Amee K. Sweet-McNamara's Insect Jewelry

Fun and fantasy with polymer clay




Ormolu insects are about 3 inches across and can be worn as pins, pendants or just left to guard a box of jewelry. $110 to $130. Courtesy Photo.

Enjoy your life. Enjoy your jewelry. Wise words from bold textile jeweler Amee K. Sweet-McNamara of Andover. She spreads the joy of shape, texture and color across the world with her colorful jewelry design books on soutache jewelry that uses colorful beads and braided cords.

Part of her jewelry has always been built around her own polymer clay beads, but lately she’s been “hungry for more.” At a recent local artisan showcase, customers were asking for ladybugs and bees. She dutifully tried her hand at making small bugs, and her first attempts, though lacking, eventually led to the birth of her “ormolu insects,” which have liquid polymer clay wings for a touch of realistic translucency.

The ormolu name is from the decorative metal (usually brass) used in ornate designs on Louis XV to Victorian-age furniture — the richness of detail became the inspiration for her beguiling bugs.

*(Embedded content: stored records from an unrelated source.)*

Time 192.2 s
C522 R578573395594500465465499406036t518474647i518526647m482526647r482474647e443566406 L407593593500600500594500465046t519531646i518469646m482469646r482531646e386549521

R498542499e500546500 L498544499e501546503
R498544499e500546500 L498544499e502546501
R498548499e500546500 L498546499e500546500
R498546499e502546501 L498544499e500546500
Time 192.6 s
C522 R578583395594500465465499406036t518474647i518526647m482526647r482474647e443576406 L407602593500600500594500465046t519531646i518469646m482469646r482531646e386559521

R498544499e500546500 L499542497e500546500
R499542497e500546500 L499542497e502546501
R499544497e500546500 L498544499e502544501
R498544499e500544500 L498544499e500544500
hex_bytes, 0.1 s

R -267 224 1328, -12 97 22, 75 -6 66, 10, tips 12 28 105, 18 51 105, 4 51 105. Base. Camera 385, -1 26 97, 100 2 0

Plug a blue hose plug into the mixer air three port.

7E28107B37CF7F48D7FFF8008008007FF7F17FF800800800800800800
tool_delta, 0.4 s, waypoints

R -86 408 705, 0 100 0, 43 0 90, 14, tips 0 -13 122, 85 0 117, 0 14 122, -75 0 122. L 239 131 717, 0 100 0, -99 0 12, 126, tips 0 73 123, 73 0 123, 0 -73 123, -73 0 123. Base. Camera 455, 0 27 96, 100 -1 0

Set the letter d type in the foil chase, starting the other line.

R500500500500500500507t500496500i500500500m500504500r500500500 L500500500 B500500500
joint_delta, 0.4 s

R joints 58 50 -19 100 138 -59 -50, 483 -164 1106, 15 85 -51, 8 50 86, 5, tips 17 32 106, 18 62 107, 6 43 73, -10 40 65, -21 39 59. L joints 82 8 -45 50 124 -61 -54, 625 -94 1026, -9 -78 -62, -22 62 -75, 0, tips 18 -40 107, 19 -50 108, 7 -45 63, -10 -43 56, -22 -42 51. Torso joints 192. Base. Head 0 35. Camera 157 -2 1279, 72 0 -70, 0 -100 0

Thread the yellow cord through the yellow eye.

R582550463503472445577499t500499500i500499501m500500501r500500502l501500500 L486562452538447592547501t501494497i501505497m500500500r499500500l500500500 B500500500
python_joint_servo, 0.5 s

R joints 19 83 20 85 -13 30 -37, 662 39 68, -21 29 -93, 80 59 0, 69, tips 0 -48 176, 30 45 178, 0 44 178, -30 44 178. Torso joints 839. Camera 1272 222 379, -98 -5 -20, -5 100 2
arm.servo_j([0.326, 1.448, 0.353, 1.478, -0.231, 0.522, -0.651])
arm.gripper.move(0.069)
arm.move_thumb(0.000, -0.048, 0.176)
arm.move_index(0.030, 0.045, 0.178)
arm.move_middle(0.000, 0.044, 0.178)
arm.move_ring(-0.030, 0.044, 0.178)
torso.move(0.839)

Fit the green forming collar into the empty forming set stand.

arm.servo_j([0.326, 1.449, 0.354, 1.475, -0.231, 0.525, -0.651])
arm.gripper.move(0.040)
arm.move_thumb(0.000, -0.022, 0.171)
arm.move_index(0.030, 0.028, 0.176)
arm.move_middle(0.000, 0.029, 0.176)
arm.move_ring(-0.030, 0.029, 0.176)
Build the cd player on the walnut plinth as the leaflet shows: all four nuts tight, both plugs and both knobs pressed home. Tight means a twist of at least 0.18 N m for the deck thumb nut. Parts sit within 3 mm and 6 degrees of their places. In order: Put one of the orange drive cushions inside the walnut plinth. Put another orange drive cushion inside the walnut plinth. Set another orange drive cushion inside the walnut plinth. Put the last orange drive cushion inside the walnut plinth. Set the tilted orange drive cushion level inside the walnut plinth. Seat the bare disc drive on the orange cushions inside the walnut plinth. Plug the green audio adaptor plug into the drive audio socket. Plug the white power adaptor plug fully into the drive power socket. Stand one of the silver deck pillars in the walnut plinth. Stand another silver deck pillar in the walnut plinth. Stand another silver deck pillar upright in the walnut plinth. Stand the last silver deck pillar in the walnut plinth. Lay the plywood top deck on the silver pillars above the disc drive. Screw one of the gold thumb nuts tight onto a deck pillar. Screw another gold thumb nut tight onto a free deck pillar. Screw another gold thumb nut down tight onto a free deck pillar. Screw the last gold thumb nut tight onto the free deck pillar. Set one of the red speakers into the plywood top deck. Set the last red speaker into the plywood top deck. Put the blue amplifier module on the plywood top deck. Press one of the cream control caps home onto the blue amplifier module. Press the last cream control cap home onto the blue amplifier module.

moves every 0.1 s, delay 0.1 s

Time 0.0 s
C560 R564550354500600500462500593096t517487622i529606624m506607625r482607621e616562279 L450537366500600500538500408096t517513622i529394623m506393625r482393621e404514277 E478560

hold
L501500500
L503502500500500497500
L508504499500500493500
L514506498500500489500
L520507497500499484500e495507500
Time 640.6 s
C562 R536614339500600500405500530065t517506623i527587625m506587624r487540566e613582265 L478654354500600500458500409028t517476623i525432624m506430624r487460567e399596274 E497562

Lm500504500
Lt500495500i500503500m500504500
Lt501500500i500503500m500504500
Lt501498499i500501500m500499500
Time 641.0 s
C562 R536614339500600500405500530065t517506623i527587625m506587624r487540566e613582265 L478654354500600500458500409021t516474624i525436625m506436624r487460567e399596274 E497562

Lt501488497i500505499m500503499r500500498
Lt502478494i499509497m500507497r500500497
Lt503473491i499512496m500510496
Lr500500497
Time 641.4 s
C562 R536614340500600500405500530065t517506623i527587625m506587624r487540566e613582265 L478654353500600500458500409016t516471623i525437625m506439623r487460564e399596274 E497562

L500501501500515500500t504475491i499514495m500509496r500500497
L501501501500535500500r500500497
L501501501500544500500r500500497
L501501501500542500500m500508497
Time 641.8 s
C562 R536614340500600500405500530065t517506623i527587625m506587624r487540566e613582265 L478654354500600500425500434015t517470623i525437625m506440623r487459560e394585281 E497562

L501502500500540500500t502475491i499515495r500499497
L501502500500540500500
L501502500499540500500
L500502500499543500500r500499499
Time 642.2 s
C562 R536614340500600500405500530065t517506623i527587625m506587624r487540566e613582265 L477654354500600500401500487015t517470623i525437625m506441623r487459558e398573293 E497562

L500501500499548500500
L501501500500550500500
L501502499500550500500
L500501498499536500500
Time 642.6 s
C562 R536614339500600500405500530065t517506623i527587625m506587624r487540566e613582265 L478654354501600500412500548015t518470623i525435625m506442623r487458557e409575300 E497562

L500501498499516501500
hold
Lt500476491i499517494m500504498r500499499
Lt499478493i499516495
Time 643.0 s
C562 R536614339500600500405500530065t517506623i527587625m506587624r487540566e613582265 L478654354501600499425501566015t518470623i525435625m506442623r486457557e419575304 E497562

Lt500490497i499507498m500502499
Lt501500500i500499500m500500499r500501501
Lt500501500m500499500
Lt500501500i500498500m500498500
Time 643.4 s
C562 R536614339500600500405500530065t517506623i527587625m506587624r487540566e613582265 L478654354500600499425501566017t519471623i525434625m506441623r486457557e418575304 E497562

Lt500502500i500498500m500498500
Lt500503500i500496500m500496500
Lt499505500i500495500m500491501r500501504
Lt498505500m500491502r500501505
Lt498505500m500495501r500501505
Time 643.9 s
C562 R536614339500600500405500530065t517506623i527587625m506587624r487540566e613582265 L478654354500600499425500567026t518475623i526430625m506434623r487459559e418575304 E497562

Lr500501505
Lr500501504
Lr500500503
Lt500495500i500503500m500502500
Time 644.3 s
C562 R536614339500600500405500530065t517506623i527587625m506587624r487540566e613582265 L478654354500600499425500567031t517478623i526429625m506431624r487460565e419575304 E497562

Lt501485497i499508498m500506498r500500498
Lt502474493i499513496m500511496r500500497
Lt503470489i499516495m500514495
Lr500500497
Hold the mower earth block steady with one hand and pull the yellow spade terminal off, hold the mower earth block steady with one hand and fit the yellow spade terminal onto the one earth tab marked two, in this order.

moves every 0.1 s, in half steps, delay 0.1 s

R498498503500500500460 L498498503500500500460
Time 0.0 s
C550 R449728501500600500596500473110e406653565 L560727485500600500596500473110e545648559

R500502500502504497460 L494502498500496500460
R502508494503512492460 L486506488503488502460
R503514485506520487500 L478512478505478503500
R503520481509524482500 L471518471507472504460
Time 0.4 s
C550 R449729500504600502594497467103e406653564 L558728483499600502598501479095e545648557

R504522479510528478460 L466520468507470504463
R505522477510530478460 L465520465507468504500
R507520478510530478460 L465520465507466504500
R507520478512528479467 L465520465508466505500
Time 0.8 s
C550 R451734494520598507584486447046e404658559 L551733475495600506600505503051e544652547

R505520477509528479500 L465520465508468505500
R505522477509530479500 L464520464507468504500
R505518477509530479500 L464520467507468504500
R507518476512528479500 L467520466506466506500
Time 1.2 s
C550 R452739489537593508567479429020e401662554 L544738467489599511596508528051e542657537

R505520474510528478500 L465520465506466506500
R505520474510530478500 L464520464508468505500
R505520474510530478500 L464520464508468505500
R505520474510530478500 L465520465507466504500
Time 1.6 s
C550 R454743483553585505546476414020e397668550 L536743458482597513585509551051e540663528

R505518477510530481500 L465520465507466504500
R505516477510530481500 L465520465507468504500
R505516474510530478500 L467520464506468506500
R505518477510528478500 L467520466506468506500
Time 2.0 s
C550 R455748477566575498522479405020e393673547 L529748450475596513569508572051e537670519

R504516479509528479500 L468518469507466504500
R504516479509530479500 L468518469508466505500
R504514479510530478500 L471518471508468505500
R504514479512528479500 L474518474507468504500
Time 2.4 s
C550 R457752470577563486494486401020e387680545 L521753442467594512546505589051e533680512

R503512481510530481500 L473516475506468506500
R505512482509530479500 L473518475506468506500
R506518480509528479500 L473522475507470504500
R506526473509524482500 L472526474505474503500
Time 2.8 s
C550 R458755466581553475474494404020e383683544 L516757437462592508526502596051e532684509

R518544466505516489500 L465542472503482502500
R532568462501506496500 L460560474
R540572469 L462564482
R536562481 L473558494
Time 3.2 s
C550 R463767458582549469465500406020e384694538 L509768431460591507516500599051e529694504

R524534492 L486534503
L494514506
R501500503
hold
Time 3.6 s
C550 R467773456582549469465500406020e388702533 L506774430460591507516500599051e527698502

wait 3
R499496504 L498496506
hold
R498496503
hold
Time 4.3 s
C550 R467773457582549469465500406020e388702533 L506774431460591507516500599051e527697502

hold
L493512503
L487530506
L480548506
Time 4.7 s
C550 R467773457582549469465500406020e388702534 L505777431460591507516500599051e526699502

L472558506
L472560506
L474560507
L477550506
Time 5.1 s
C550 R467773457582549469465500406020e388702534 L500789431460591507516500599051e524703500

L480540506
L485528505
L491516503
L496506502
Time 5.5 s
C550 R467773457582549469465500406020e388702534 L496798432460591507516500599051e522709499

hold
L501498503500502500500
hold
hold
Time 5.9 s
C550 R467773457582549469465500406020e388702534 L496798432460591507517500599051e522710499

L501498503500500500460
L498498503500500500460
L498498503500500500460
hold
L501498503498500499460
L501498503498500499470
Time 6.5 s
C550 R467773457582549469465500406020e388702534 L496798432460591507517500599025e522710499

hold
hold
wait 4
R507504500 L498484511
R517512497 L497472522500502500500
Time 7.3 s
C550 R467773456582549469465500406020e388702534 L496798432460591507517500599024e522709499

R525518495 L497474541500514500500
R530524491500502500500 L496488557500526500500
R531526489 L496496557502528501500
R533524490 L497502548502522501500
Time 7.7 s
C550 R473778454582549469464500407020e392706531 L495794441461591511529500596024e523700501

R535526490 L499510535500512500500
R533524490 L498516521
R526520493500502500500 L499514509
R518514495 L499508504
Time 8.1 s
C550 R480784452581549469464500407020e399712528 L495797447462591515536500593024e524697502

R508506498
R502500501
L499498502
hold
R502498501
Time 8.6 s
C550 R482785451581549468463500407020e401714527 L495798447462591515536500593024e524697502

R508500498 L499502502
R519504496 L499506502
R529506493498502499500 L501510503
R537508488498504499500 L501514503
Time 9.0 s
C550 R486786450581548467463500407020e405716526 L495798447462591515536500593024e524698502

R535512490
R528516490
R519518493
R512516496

With their intricacies and lively frosting-like shimmer, they need to be added to the taxonomic order of the animal kingdom even though they were born in a toaster oven.

Soutache remains her focus, but this doesn’t rule out a bug’s life. She’s been a member of the League of New Hampshire Craftsmen since 2011, and exhibits annually at the Sunapee Fair in August and at the Paradise City art fair in Northampton, Massachusetts, in May. She is also the author of “Elegant Soutache” and “Soutache and Bead Embroidery,” and teaches textile jewelry workshops across the US.